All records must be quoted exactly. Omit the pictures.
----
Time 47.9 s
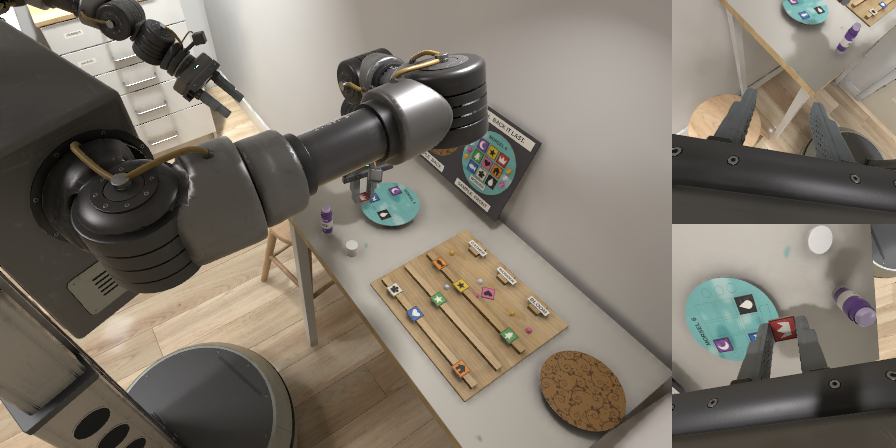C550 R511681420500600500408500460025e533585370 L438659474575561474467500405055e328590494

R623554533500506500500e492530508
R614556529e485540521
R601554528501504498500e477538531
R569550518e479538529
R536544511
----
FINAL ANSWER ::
Time 47.9 s
C550 R511681420500600500408500460025e533585370 L438659474575561474467500405055e328590494

R623554533500506500500e492530508
R614556529e485540521
R601554528501504498500e477538531
R569550518e479538529
R536544511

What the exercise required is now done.